Our reader concluded, “While everything is available in Damascus for those who have money, the poor and those on low incomes, more than 75 percent of the population, suffer terribly.”

The authorities have officially recorded around 16,000 COVID-19 cases and more than 1,000 deaths. Figures are widely assumed to be a gross underestimate with President Bashas al-Assad and his wife both testing positive recently.

According to the International Rescue Committee, only 64 percent of hospitals and 52 percent of primary health care centres are functioning, while 70 percent of healthcare workers are believed to have fled the country as healthcare facilities became targets for the rival militias. Some 84 percent of healthcare workers reported that attacks on health care directly affected them, their team or their patients, while 81 percent know of patients or colleagues who were killed in attacks.

One in four health professionals witnessed attacks that left facilities beyond repair, with many setting up alternatives in places such as caves, private homes and underground cellars. The situation has been compounded by US sanctions preventing medical supplies and equipment reaching the country. All this has left 12 million Syrians in need of health assistance. Around one third require routine reproductive, maternal, neonatal and child health services.

Guterres, and almost all the western media and analysts, blamed the country’s economic collapse on a combination of “conflict, corruption, sanctions and the COVID-19 pandemic.” This is a flat out lie.

The proxy war in Syria was bound up with decades of military and covert operations, sanctions and other economic measures by the US and its allies in the resource-rich Middle East that have devastated not just Syria, but Afghanistan, Iraq, Libya and Yemen, as well as Iran and Lebanon.

The US-orchestrated intervention was in large part driven by Washington’s efforts to isolate Iran, Syria’s chief ally in the region, and cut it off from its ally Hezbollah, the bourgeois clerical group in Lebanon. It came amid the discovery of significant offshore oil and gas reserves in the Eastern Mediterranean, including in Syria and Lebanon’s territorial waters.

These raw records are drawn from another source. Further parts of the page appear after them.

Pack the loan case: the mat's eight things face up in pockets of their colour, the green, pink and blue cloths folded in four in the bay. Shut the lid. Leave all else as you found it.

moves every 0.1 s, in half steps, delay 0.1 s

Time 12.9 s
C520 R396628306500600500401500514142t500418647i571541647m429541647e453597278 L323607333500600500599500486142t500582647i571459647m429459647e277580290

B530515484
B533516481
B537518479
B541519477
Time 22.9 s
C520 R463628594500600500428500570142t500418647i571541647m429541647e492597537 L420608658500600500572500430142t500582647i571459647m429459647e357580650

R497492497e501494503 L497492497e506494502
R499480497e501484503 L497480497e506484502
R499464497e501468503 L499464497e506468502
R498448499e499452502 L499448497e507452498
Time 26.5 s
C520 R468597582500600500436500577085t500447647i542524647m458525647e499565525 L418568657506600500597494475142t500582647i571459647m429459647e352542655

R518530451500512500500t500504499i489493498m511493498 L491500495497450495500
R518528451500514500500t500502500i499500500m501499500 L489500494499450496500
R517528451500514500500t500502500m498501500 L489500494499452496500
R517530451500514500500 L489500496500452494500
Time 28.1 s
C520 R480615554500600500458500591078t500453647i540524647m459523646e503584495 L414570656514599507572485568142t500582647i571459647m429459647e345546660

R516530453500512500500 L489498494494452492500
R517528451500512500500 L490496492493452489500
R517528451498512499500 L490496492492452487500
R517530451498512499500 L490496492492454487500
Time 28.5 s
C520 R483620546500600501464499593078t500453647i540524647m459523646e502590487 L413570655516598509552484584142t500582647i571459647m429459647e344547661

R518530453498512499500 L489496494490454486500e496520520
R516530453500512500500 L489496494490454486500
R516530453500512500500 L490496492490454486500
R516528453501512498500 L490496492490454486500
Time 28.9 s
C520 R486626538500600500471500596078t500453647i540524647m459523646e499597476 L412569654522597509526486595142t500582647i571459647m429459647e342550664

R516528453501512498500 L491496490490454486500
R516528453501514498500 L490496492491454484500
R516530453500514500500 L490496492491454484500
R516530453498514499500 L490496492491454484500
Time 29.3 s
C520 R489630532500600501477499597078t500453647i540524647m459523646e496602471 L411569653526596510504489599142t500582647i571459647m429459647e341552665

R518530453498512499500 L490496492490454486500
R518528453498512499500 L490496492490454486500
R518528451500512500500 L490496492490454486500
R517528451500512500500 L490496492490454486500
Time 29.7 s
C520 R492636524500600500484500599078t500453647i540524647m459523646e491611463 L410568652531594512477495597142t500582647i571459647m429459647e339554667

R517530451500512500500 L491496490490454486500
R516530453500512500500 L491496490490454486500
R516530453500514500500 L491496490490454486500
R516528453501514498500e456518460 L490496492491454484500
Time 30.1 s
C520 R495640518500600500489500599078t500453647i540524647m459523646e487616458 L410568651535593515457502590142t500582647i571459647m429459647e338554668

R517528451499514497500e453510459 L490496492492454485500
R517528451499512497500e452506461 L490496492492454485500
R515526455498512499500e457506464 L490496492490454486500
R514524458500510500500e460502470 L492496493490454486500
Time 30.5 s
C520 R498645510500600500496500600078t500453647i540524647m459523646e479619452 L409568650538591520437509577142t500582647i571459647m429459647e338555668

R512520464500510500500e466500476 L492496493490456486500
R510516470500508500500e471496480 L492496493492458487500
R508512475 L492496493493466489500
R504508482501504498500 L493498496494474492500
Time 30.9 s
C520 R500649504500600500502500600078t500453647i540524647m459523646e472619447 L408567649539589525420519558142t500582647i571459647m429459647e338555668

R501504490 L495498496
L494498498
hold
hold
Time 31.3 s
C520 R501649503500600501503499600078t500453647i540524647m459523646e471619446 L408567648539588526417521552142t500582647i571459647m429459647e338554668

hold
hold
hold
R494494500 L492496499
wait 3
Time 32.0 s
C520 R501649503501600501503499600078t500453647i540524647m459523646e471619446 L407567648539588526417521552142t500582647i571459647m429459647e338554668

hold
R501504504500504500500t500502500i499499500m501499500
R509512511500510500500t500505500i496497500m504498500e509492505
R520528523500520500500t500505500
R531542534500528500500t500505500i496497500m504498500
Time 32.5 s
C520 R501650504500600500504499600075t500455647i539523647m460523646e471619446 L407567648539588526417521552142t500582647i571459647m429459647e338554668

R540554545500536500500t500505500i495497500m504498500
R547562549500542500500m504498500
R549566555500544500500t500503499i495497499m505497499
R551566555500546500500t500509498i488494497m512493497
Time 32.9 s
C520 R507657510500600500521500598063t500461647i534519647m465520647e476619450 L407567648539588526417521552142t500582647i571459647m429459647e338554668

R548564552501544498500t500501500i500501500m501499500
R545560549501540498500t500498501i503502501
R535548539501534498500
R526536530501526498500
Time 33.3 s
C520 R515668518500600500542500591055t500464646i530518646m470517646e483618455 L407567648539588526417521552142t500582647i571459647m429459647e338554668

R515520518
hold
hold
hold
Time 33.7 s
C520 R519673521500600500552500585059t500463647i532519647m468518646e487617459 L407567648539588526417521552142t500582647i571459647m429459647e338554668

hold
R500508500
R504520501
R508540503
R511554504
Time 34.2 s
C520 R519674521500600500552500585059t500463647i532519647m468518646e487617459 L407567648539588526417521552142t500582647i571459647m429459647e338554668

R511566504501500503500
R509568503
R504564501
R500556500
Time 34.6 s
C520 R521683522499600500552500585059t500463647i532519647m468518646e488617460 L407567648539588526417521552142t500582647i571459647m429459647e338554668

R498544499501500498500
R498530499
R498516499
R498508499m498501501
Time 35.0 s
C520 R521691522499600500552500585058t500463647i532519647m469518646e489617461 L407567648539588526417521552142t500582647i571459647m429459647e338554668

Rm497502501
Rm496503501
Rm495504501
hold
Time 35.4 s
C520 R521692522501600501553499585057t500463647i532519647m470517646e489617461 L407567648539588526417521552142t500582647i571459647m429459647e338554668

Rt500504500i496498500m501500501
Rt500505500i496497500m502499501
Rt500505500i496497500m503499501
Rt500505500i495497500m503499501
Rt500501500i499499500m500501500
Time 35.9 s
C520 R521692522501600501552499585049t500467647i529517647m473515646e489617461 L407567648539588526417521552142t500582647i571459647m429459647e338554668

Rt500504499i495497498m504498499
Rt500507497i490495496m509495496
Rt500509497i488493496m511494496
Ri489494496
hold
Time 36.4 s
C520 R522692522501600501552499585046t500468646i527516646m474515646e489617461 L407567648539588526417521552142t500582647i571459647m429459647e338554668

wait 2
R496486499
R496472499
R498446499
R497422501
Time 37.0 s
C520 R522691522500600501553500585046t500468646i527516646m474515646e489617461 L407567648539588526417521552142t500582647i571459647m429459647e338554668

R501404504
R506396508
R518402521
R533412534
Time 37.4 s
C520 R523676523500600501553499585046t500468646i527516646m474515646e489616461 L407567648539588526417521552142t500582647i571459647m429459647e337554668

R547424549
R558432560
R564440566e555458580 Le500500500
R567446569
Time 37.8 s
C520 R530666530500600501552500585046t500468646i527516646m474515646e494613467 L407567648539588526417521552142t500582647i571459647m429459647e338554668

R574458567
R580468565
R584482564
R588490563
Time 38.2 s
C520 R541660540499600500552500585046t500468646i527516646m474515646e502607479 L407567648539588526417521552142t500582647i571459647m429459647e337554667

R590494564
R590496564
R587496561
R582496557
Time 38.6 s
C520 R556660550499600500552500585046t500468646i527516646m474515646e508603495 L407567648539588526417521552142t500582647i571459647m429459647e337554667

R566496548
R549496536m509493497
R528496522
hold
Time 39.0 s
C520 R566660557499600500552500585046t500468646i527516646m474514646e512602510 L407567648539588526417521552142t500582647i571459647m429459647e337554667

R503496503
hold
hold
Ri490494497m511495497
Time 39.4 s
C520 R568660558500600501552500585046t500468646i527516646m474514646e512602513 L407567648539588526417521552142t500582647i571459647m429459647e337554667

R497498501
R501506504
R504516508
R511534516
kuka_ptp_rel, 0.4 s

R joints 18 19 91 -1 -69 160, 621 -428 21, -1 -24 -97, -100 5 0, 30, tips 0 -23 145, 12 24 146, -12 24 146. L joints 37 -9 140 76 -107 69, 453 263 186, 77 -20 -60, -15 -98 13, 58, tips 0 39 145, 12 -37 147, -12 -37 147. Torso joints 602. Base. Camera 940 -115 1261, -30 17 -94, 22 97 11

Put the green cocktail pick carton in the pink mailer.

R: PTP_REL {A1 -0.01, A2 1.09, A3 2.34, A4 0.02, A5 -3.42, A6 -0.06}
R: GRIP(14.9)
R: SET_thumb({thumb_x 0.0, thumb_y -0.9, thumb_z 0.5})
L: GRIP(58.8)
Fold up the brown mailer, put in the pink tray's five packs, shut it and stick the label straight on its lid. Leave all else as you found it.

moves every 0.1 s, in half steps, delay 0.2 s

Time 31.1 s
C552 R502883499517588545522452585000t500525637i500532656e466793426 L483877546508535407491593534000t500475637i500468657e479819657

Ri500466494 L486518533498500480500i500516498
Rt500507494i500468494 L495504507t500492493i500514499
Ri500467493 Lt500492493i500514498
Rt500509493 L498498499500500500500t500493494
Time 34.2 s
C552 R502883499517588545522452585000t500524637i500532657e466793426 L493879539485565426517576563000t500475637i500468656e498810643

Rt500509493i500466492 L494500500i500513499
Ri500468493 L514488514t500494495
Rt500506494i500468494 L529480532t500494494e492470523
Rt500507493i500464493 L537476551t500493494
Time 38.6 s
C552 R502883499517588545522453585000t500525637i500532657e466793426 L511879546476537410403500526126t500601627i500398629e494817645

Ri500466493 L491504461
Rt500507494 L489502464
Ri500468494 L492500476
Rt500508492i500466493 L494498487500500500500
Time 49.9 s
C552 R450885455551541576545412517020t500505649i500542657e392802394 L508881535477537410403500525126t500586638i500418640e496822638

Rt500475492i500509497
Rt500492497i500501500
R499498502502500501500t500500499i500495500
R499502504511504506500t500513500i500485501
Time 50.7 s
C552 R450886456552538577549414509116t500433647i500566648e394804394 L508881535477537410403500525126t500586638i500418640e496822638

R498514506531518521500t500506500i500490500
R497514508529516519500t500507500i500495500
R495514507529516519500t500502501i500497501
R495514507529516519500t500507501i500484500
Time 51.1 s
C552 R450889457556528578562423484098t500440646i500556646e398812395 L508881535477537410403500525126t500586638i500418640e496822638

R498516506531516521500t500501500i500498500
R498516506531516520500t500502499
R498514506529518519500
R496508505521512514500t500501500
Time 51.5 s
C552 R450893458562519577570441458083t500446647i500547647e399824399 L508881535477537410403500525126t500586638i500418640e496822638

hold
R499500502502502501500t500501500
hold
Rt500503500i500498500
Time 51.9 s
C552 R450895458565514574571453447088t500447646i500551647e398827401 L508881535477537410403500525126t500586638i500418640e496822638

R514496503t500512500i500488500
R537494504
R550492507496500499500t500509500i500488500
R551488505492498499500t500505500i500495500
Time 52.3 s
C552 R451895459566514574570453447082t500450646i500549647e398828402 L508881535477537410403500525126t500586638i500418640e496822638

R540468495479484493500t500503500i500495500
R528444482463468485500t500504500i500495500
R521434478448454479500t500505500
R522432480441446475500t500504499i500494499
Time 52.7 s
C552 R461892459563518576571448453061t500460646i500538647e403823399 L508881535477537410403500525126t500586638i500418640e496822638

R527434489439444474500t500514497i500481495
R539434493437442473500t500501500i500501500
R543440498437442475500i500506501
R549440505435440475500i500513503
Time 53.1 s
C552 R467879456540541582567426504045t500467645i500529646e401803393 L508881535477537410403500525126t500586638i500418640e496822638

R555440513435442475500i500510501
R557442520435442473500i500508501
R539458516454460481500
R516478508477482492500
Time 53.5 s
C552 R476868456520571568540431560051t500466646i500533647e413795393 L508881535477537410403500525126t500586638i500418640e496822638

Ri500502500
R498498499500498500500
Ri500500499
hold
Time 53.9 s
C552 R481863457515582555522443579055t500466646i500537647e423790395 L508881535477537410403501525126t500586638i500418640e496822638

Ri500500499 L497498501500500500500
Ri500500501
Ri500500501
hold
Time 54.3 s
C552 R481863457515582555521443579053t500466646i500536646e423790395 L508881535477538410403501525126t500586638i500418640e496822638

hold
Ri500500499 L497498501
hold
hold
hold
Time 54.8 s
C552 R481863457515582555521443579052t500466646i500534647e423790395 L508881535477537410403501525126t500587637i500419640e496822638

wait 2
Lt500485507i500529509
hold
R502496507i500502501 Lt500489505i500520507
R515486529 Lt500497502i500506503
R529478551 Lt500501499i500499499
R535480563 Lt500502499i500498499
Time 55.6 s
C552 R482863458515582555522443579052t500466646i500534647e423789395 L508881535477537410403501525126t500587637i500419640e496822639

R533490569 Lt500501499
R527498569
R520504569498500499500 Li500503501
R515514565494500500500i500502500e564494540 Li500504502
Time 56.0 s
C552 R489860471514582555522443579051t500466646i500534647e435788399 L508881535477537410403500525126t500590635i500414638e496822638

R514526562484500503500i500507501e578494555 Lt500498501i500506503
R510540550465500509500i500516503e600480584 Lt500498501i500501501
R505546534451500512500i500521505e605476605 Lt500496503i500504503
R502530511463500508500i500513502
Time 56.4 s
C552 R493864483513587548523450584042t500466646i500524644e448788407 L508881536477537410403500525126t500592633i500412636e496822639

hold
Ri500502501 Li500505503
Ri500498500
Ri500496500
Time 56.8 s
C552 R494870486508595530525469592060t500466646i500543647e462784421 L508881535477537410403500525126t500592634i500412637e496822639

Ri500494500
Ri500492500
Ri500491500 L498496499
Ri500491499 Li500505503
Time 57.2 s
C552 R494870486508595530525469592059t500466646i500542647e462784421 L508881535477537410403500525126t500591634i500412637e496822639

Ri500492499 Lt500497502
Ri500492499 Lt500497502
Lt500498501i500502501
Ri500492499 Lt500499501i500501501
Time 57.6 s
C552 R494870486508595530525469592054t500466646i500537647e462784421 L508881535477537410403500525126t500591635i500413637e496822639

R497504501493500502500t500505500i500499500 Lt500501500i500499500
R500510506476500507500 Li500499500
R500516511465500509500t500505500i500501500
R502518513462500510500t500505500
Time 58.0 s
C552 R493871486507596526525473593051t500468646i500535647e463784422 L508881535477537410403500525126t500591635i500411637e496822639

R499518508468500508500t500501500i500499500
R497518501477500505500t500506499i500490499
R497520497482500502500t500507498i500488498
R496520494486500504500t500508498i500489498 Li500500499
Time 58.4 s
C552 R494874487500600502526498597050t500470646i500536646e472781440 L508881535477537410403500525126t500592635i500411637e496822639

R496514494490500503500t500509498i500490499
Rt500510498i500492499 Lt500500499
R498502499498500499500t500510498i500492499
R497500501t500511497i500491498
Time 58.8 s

Even as Assad, with the help of Russia, Iran and Hezbollah fighters from Lebanon, regained control of most of the country, the situation did not improve. The Trump administration sought to ramp up the economic pressure on Damascus by implementing economic sanctions against Syria. This drastically increased the demand for dollars, led to a massive rise in the cost of living and prevented any aid to help with the country’s reconstruction.

The incoming Biden administration has already signaled, with its launching last month of airstrikes against Syria in violation of international and its own domestic law, that it is intent on escalating the provocative and militaristic policies pursued by its predecessor in Syria, the Middle East and internationally.

The US strikes follow the revelation that Israel has not only conducted hundreds if not thousands of airstrikes on Iranian and pro-Iranian militias and Hezbollah in Syria, and more recently similar attacks in Iraq, but also—according to the Wall Street Journal  attacked 12 ships on their way to Syria with Iranian oil and possibly also with Iranian weapons.